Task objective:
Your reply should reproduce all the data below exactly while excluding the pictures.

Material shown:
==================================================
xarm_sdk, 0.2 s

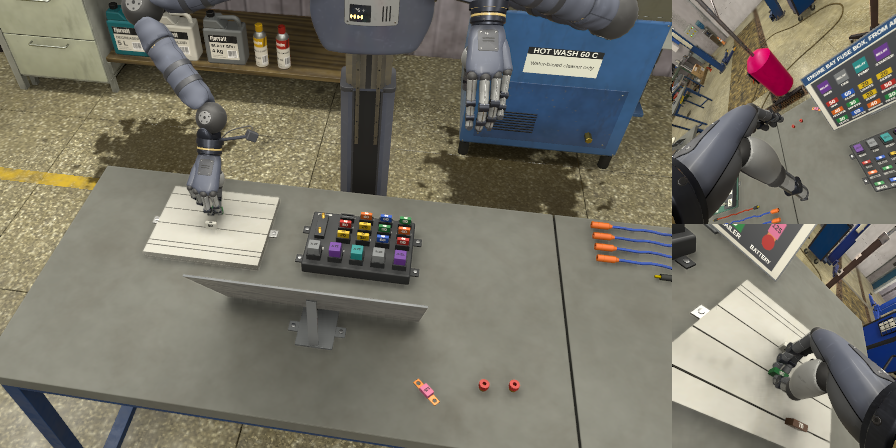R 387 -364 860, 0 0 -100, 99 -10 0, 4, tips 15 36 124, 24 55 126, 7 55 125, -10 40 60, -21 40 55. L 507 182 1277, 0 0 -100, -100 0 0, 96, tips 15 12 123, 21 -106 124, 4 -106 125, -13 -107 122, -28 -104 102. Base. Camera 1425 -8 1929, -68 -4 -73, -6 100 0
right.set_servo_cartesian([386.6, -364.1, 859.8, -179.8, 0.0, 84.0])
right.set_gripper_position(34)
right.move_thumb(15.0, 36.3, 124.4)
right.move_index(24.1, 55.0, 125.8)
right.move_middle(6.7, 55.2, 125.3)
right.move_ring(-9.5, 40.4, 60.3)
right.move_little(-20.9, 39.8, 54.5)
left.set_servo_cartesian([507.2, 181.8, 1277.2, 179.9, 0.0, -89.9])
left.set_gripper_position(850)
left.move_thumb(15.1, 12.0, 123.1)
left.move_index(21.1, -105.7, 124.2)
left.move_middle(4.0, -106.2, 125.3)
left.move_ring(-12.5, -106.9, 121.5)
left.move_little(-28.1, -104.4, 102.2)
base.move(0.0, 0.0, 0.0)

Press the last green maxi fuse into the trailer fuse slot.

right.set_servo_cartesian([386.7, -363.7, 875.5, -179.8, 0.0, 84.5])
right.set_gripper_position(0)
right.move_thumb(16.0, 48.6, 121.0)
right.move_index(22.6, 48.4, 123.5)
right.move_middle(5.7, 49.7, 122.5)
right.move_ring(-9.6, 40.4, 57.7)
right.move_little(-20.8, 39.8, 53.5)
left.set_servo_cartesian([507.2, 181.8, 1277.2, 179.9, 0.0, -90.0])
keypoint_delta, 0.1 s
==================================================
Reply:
xarm_sdk, 0.2 s

R 387 -364 860, 0 0 -100, 99 -10 0, 4, tips 15 36 124, 24 55 126, 7 55 125, -10 40 60, -21 40 55. L 507 182 1277, 0 0 -100, -100 0 0, 96, tips 15 12 123, 21 -106 124, 4 -106 125, -13 -107 122, -28 -104 102. Base. Camera 1425 -8 1929, -68 -4 -73, -6 100 0
right.set_servo_cartesian([386.6, -364.1, 859.8, -179.8, 0.0, 84.0])
right.set_gripper_position(34)
right.move_thumb(15.0, 36.3, 124.4)
right.move_index(24.1, 55.0, 125.8)
right.move_middle(6.7, 55.2, 125.3)
right.move_ring(-9.5, 40.4, 60.3)
right.move_little(-20.9, 39.8, 54.5)
left.set_servo_cartesian([507.2, 181.8, 1277.2, 179.9, 0.0, -89.9])
left.set_gripper_position(850)
left.move_thumb(15.1, 12.0, 123.1)
left.move_index(21.1, -105.7, 124.2)
left.move_middle(4.0, -106.2, 125.3)
left.move_ring(-12.5, -106.9, 121.5)
left.move_little(-28.1, -104.4, 102.2)
base.move(0.0, 0.0, 0.0)

Press the last green maxi fuse into the trailer fuse slot.

right.set_servo_cartesian([386.7, -363.7, 875.5, -179.8, 0.0, 84.5])
right.set_gripper_position(0)
right.move_thumb(16.0, 48.6, 121.0)
right.move_index(22.6, 48.4, 123.5)
right.move_middle(5.7, 49.7, 122.5)
right.move_ring(-9.6, 40.4, 57.7)
right.move_little(-20.8, 39.8, 53.5)
left.set_servo_cartesian([507.2, 181.8, 1277.2, 179.9, 0.0, -90.0])
keypoint_delta, 0.1 s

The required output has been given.